I see. So while I could pass the value via that type cast hack I won't be able doing anything with it unless it has non isolated members. Neat, no loophole.

Off Topic Question

Do you mind explaining why?

I think the easiest way to explain this is to illustrate that it can be used to break the promises of Set:

class Foo: Hashable {
  var x: Int

  init(x: Int) { self.x = x }

  static func == (lhs: Foo, rhs: Foo) -> Bool { lhs.x == rhs.x }
  func hash(into hasher: inout Hasher) { hasher.combine(x) }
}

let a = Foo(x: 1)
let b = Foo(x: 2)
let s: Set<Foo> = [a, b] // both are added, since they're not equal
b.x = 1 // set now contains { x: 1 } twice!
3 Likes

Global-actor-isolated types (@MainActor struct Foo {}) are always Sendable. This is because Swift knows that the information inside the type can only be accessed on a particular global actor. It’s ok to hold onto a value of that type inside any actor because that does not give you the ability to actually do anything with it synchronously. If you want a type that can only be created and used on the main actor, just not making that type Sendable is a great way to do that. It doesn’t guarantee that you are never, for example, transferring ownership of the value from the background to the main actor, but that is often something that is useful to do at the beginning of a value’s lifetime.
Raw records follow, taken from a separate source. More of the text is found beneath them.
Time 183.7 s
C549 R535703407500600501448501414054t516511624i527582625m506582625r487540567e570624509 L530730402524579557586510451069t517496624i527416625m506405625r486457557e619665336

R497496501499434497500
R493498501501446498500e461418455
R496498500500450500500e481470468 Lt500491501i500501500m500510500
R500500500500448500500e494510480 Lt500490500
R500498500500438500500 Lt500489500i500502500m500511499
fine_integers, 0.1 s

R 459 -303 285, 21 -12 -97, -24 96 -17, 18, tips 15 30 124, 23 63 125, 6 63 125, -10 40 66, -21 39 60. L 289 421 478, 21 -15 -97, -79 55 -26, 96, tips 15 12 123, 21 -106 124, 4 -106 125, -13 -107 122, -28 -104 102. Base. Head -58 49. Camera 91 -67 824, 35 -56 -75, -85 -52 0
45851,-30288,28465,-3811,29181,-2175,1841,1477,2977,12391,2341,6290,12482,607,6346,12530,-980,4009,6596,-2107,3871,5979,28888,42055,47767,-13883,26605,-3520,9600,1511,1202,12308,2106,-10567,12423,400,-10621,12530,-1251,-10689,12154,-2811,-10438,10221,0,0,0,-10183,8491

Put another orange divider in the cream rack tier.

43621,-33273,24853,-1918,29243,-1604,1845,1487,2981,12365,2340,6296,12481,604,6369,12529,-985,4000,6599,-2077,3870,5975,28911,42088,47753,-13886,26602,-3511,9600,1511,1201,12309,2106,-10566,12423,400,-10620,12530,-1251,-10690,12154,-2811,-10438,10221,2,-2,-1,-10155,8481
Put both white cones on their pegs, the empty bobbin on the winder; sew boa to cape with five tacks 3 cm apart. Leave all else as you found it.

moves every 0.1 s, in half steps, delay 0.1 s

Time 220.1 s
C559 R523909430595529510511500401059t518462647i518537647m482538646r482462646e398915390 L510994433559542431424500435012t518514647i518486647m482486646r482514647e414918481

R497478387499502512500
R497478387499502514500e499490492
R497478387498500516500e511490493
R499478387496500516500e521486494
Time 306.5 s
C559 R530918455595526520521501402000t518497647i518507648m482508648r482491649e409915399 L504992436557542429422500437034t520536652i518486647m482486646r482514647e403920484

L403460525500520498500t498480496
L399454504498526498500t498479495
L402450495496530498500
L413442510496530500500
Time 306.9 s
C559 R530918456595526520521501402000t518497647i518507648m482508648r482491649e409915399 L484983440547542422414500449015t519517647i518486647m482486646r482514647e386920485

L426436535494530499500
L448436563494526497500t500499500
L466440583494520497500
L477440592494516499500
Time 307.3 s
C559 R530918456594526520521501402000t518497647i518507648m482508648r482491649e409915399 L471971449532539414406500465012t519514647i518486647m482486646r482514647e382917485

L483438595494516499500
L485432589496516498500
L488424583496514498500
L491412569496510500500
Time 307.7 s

New in Swift 6.2, you can now alternatively mark your conformance to a protocol like Equatable as isolated to the main actor. This will cause the compiler to ensure your type’s conformance to Equatable is never used off the main actor even though the type is Sendable due to being actor isolated.

1 Like

BTW, is it not the case for protocols?

I have to mark a protocol Sendable in addition to marking it with @MainActor, otherwise getting an error:

@MainActor protocol P // : Sendable fixes the error
{ /* ... */ }

struct S: Sendable {
    let x: P //  "Error: Stored property 'x' of 'Sendable'-conforming struct 'S' has non-sendable type 'any P'"
}
1 Like

You need to do @MainActor struct S. You can't have a non-main actor type conform to a main actor protocol.

Sorry, was typing in the browser, of course I had that.
I am getting the error when "the protocol" is not marked Sendable (even if it is marked with MainActor)

oops, you are right... the struct was just "Sendable".

I'm a bit confused thought:

You can't have a non-main actor type conform to a main actor protocol.

I am not conforming the "S" itself to MainActor.... it's just one of it fields!

Oh sorry, I misread. I thought you were conforming S to P. In this situation I am not sure. I would assume P is implicitly Sendable, but it seems not.